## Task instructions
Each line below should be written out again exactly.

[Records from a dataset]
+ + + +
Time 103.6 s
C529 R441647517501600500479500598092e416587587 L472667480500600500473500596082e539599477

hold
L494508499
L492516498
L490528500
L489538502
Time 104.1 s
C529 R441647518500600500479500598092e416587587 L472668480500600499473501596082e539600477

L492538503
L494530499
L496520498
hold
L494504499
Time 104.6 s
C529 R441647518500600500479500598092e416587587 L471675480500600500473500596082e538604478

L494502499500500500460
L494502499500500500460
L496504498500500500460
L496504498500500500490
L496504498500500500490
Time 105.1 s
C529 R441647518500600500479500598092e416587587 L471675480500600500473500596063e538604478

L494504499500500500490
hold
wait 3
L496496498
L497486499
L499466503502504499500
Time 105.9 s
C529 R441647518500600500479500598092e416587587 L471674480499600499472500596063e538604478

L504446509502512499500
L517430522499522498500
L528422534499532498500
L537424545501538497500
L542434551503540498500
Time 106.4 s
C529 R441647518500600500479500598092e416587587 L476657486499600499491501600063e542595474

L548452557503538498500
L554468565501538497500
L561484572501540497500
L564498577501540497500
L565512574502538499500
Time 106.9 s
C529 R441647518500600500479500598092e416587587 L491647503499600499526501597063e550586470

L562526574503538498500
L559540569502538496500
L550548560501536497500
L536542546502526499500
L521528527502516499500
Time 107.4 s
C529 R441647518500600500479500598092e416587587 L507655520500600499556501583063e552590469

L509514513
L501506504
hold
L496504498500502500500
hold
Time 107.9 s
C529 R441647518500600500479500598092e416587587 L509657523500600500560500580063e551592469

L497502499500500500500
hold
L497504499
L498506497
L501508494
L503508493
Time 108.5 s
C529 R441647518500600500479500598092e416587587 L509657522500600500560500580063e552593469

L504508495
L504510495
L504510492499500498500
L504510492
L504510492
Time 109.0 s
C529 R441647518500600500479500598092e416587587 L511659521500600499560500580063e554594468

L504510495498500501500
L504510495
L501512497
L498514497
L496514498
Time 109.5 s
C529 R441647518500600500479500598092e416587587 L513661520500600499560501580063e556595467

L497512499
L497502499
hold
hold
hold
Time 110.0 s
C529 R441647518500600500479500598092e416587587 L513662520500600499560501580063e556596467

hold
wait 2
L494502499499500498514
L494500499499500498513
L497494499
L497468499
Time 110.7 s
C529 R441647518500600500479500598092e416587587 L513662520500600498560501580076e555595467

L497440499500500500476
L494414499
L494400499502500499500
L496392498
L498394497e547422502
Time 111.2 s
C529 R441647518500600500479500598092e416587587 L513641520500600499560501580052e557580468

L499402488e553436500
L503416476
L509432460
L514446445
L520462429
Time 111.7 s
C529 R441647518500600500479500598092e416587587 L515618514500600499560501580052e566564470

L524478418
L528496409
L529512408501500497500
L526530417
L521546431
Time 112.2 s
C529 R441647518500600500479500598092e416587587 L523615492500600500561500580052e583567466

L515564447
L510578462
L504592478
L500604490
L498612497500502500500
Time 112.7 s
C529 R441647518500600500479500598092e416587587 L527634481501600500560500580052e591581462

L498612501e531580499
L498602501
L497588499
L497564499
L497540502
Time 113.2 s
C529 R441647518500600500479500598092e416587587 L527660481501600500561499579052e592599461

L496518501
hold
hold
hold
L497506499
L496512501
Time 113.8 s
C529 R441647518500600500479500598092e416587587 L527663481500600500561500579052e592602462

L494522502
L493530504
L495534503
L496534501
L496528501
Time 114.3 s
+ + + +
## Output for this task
Time 103.6 s
C529 R441647517501600500479500598092e416587587 L472667480500600500473500596082e539599477

hold
L494508499
L492516498
L490528500
L489538502
Time 104.1 s
C529 R441647518500600500479500598092e416587587 L472668480500600499473501596082e539600477

L492538503
L494530499
L496520498
hold
L494504499
Time 104.6 s
C529 R441647518500600500479500598092e416587587 L471675480500600500473500596082e538604478

L494502499500500500460
L494502499500500500460
L496504498500500500460
L496504498500500500490
L496504498500500500490
Time 105.1 s
C529 R441647518500600500479500598092e416587587 L471675480500600500473500596063e538604478

L494504499500500500490
hold
wait 3
L496496498
L497486499
L499466503502504499500
Time 105.9 s
C529 R441647518500600500479500598092e416587587 L471674480499600499472500596063e538604478

L504446509502512499500
L517430522499522498500
L528422534499532498500
L537424545501538497500
L542434551503540498500
Time 106.4 s
C529 R441647518500600500479500598092e416587587 L476657486499600499491501600063e542595474

L548452557503538498500
L554468565501538497500
L561484572501540497500
L564498577501540497500
L565512574502538499500
Time 106.9 s
C529 R441647518500600500479500598092e416587587 L491647503499600499526501597063e550586470

L562526574503538498500
L559540569502538496500
L550548560501536497500
L536542546502526499500
L521528527502516499500
Time 107.4 s
C529 R441647518500600500479500598092e416587587 L507655520500600499556501583063e552590469

L509514513
L501506504
hold
L496504498500502500500
hold
Time 107.9 s
C529 R441647518500600500479500598092e416587587 L509657523500600500560500580063e551592469

L497502499500500500500
hold
L497504499
L498506497
L501508494
L503508493
Time 108.5 s
C529 R441647518500600500479500598092e416587587 L509657522500600500560500580063e552593469

L504508495
L504510495
L504510492499500498500
L504510492
L504510492
Time 109.0 s
C529 R441647518500600500479500598092e416587587 L511659521500600499560500580063e554594468

L504510495498500501500
L504510495
L501512497
L498514497
L496514498
Time 109.5 s
C529 R441647518500600500479500598092e416587587 L513661520500600499560501580063e556595467

L497512499
L497502499
hold
hold
hold
Time 110.0 s
C529 R441647518500600500479500598092e416587587 L513662520500600499560501580063e556596467

hold
wait 2
L494502499499500498514
L494500499499500498513
L497494499
L497468499
Time 110.7 s
C529 R441647518500600500479500598092e416587587 L513662520500600498560501580076e555595467

L497440499500500500476
L494414499
L494400499502500499500
L496392498
L498394497e547422502
Time 111.2 s
C529 R441647518500600500479500598092e416587587 L513641520500600499560501580052e557580468

L499402488e553436500
L503416476
L509432460
L514446445
L520462429
Time 111.7 s
C529 R441647518500600500479500598092e416587587 L515618514500600499560501580052e566564470

L524478418
L528496409
L529512408501500497500
L526530417
L521546431
Time 112.2 s
C529 R441647518500600500479500598092e416587587 L523615492500600500561500580052e583567466

L515564447
L510578462
L504592478
L500604490
L498612497500502500500
Time 112.7 s
C529 R441647518500600500479500598092e416587587 L527634481501600500560500580052e591581462

L498612501e531580499
L498602501
L497588499
L497564499
L497540502
Time 113.2 s
C529 R441647518500600500479500598092e416587587 L527660481501600500561499579052e592599461

L496518501
hold
hold
hold
L497506499
L496512501
Time 113.8 s
C529 R441647518500600500479500598092e416587587 L527663481500600500561500579052e592602462

L494522502
L493530504
L495534503
L496534501
L496528501
Time 114.3 s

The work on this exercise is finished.